Chloride intracellular channel protein (CLIC1), E- and P-cadherin (Ecad, Pcad) are certified factors of aggressivity, but they have not been studied in breast cancer to date. https://www.selleckchem.com/products/pf-06650833.html The aim was to study CLIC1, Ecad and Pcad impact on breast cancer in terms of defining new high-risk subgroups.
Ninety-seven breast cancer biopsies were immunohistochemically evaluated for CLIC1, Ecad and Pcad expression related to molecular subtypes. CLIC1 expression was assessed in both tumor cells (CLIC1T) and blood vessels (CLIC1V).
For 23% of Luminal A cases, both cadherins and CLIC1V were positive. Luminal B/HER2 subtype, had two specific phenotypes Ecad-/Pcad-/CLIC1T-/CLIC1V+ and Ecad+/Pcad-/CLIC1T-/CLIC1V+. All TNBC cases were clustered into two subgroups 60% were Ecad+/Pcad+/CLIC1T+/CLIC1V+) while 40% were Ecad+/Pcad+/CLIC1T+/CLIC1V-).

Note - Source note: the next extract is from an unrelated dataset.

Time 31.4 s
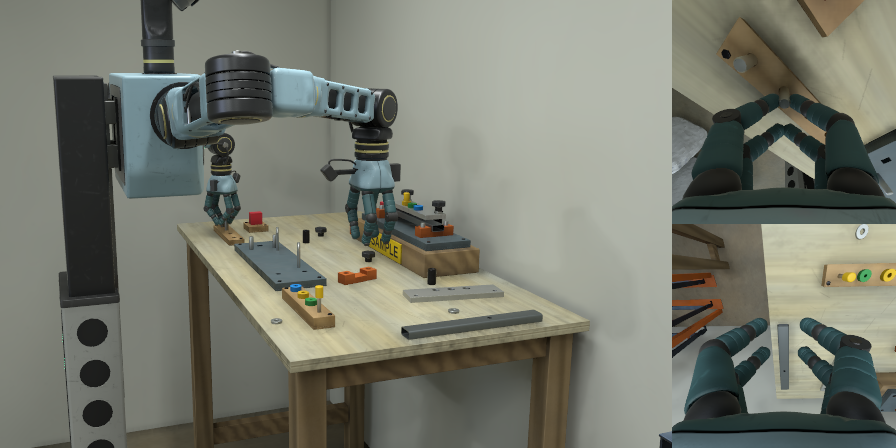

CLIC1, Ecad and Pcad association stratifies molecular types of breast cancer in subgroups that may explain different response to therapy and different aggressiveness previously observed by other authors within the same molecular subtype.
CLIC1, Ecad and Pcad association stratifies molecular types of breast cancer in subgroups that may explain different response to therapy and different aggressiveness previously observed by other authors within the same molecular subtype.